After Claude was gone, I began reading Hansel and Gretel over and over. I don’t know why. Soon I had committed the entire text to memory, but still found myself drawn to the pictures and the rich smell of the paper, which somehow lingered despite my constant reading. I thought of what might happen should my mother finally succumb. Would my father take up with another woman? Would my father kill me with an ax in order to make her happy? This seemed unlikely, as my father was unconcerned with anyone’s happiness, even his own.
I’d like to think that the reason I loved the story—although love is a strange word choice, strange in nearly all its applications—was because of the triumph of good in the end. But in retrospect I think it was probably the child-eating witch that kept tempting me back to its pages.
I woke up on the couch. It took me a minute to figure out where I was, that the screaming outside was the crows. I remembered that Arthur had been there, but he wasn’t in sight. I got up and went to the door. His van was still parked in the drive. I pushed open the door. The clouds were all gone, the sky an even blue. I walked out in my bare feet and knocked on the back of his van.
“Come in,” said Arthur. I could tell from his voice that I’d woken him up.
I swung open the door. He was lying on a platform of boxes in a sleeping bag. I climbed inside and sat on a speaker.
“When did I fall asleep?”
“Not long after the power came back on. The first fifteen minutes of Silence of the Lambs.”
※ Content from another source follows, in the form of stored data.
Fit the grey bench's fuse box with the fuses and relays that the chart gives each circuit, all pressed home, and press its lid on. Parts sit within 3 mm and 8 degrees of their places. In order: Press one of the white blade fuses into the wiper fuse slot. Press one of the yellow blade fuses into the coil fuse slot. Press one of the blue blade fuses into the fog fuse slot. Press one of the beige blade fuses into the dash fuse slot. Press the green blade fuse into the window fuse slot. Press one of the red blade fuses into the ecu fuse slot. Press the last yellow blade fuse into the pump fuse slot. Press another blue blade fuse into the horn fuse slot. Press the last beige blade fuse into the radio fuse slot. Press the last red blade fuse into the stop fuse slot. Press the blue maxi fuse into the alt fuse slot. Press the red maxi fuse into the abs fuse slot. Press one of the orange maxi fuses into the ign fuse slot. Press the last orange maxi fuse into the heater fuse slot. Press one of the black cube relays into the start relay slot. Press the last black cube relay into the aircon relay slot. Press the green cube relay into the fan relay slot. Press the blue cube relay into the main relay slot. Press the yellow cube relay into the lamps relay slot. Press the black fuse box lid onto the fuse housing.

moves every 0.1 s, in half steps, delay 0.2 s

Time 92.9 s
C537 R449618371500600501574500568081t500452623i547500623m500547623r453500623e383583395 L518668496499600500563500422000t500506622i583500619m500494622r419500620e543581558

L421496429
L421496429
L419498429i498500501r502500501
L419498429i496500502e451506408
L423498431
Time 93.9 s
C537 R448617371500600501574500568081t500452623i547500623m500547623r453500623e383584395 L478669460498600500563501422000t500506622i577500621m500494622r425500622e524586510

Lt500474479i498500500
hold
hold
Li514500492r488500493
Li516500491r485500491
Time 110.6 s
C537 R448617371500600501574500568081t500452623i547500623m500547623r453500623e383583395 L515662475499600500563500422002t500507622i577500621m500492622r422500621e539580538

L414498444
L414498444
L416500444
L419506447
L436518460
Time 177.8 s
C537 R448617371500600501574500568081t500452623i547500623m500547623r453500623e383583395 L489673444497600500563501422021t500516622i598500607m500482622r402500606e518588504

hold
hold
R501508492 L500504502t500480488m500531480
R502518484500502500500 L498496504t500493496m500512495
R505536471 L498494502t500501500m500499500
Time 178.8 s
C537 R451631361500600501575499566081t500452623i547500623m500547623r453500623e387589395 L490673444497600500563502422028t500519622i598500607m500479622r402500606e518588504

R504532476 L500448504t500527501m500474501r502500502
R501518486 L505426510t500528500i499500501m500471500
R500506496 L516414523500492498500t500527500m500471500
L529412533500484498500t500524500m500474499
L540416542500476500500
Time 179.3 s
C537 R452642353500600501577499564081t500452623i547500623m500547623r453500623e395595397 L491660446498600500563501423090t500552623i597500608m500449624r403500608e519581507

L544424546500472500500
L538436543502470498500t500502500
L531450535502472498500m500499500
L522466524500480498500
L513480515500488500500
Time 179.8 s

I picked up a framed photo that was at the top of a box—a man in squatting in catcher’s gear, poised as in a baseball card. “Who’s this?”
“My father.”
I put the picture back in the box. “I’m starving.”
“Me too.”
“There’s no food in the house,” I said. Boris would have had food, fried eggs, sausage, cheese.
“Let’s go into town. What do you feel like eating?”
“Grease,” I said. “And look, how convenient, we’re both dressed.” It was true.
Arthur took me to a diner right on one of the wharves, a place that actually did cater to fishermen. The tables were full, so we sat side by side at the counter on swiveling stools. I ordered steak and eggs and Arthur ordered something of his own concocting, which involved hash, eggs over easy, an English muffin, and melted cheese. While we were waiting for the food, I drank my coffee and Arthur went to find the paper. The fisherman beside me hunched grimly over his eggs and toast. A slick deposit of egg yolk rimmed his beard and moustache. His face was wrinkled like an elephant’s backside. Lobster traps were stacked outside the door and gulls scuffled on the boards. I sipped my coffee, which was somehow better burned than it would have been otherwise.